What you guys said makes sense.
@LMo, there are a lot of different personalities working together here, and you touched on each one. I could see some kinds of attachments or jealousy or general disgust developing, but somehow I don't see it as being unpredictable or out-of-hand.
Let me explain a little. At this point, I think it'll be easier to give them pseudonyms, since I'm going to mention all three of them. I'll just refer to Anne, my girl friend, Ben, the one who couldn't get it up, and Jack, the one who set limits on himself.
Anne always wants to cuddle. Usually with me, surprisingly, since I'm the only "un-cuddly" one in the bunch. She gets whiney whenever Ben is cuddling with me. I'm pretty sure he only does that to get a reaction out of her, but there's potential for his attachment to me. Even if he's got his arm around her, he's looking at and talking to me.
Things between me and him have pretty much always been mutual, even during the whole evolution of our friendship. I don't really worry about him. We tend to think similarly, so even if he gets attached, the same thing will probably happen on my end. We'd make a good couple, if we had any love for each other. He's more practical than romantic, like me.
I'm not sure if Anne would get jealous from this. Especially since a boy already stole another friend's attention away from her. And I'm not sure who she'd be jealous of, him or me. But I'm sure there would be no reason for her jealousy. We've been friends through thick and thin, and I'd work really hard to help her if I had to.
The friend I haven't talked about as much yet, Jack, left the room at one point and told Anne, "I can't look at any of you the same way anymore." I don't know what happened, but it didn't take long before he came back upstairs and participated (though his limits were as rigid as before) like nothing happened.
I wonder if this was just a fear, like it was for me at one point. I thought, what if I can't look at him without seeing his penis? But I quickly realized this wasn't the case. These were the same boys I had always known.

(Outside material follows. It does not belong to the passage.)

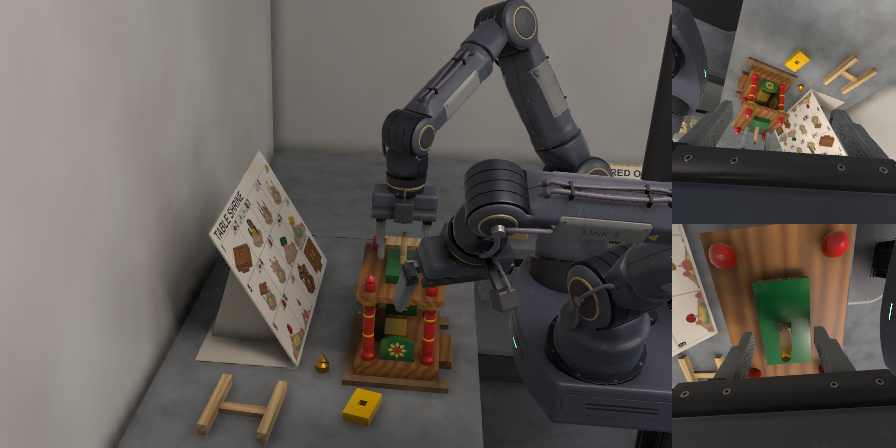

(In fact, I think I rather liked seeing Ben especially in this new light. I have only ever known one side of him, so it was very fresh to see a different facet. It gives him more depth, I think.)
So it's not a huge worry of mine that the relationships could change. I considered it beforehand. I'm a flexible person. I think I'll be able to roll with the punches.
@salukigirl: I can totally relate to the triggering you're talking about. I really don't like kisses because of a kiss that happened in my past. That's the one thing that people can dare me to do that WILL make me uncomfortable. I don't like the intimate, personal aspect of it.
But still, I don't think I could be in your position. For one, I doubt I'll ever really have a boyfriend BECAUSE I separate love and sex. And I certainly wouldn't ask anyone to put up with me if it was hard for them to deal with all my "baggage," so to speak. I wouldn't be able to put them through that.
I can't say I've considered my future love/sex life because I'm pretty sure there won't be much of one. The irony was that before this, I was on the track to being totally innocent all the way to the grave. Not because it was my will, but because no one else was enabling me. But I can probably still get through life without love. I don't really have a need for it, and I don't trust myself with it.
I have to just hope that Ben and Jack don't fall in love with me.
@alexandra k, very good point about guilt and humans. I know exactly what you mean about bonobos.
Fluid transfer... really didn't happen. We were inhibited a bit because I was on my period, and Anne just had her wisdom teeth out, so she had open wounds. We were careful. We believe.
The atmosphere you're talking about is something I was definitely paying attention to. What we did was based on trust. Everyone seemed comfortable, although Jack was comfortable with a stricter limit. But that was okay. We wanted everyone to feel comfortable and trusting of one another.
And I'm not sure what to do about poor Ben exactly. Of course I had to tease him just a little bit once, but I wouldn't bring it up again. If this sort of situation comes up again, I suppose I'll give him a second chance...? I don't know if he'd appreciate that or not. He seemed totally fine with things. So maybe it was a fluke.